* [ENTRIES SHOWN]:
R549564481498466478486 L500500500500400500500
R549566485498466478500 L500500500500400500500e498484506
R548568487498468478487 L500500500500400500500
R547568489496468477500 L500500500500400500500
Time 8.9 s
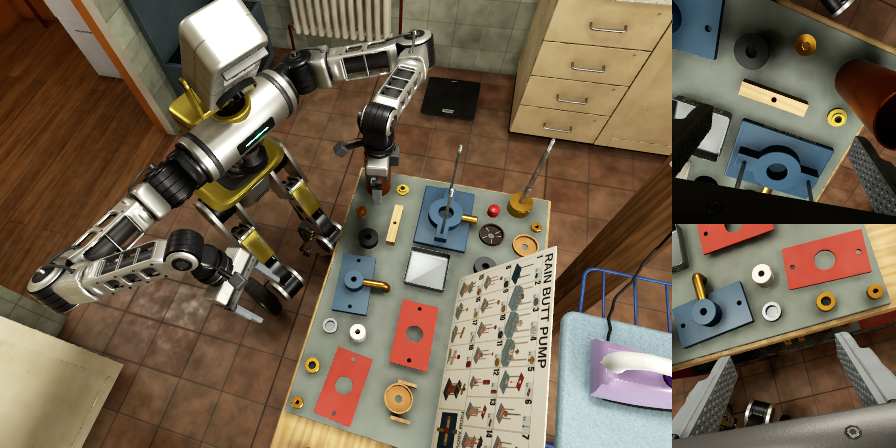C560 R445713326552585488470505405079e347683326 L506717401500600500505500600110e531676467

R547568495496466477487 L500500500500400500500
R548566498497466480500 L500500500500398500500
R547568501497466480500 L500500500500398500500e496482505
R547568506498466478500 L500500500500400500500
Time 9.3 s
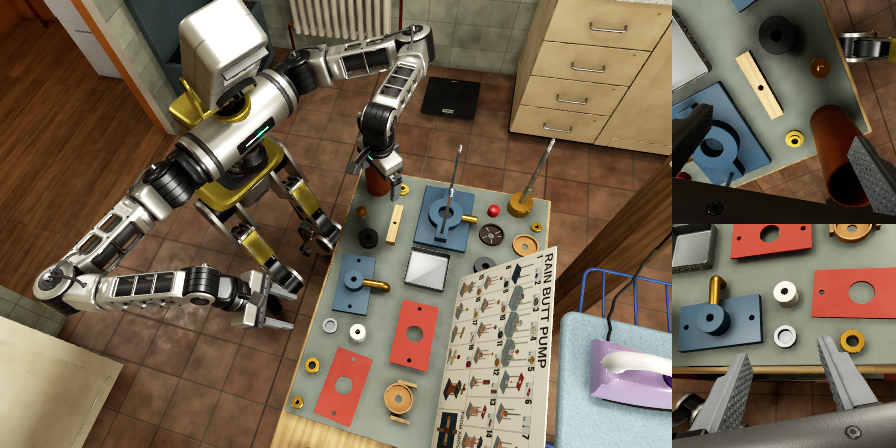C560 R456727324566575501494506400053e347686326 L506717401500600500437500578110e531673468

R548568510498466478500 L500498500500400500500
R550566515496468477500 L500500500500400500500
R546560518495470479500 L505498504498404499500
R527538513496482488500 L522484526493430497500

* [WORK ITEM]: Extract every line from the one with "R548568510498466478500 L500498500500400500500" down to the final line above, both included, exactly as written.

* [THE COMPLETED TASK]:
R548568510498466478500 L500498500500400500500
R550566515496468477500 L500500500500400500500
R546560518495470479500 L505498504498404499500
R527538513496482488500 L522484526493430497500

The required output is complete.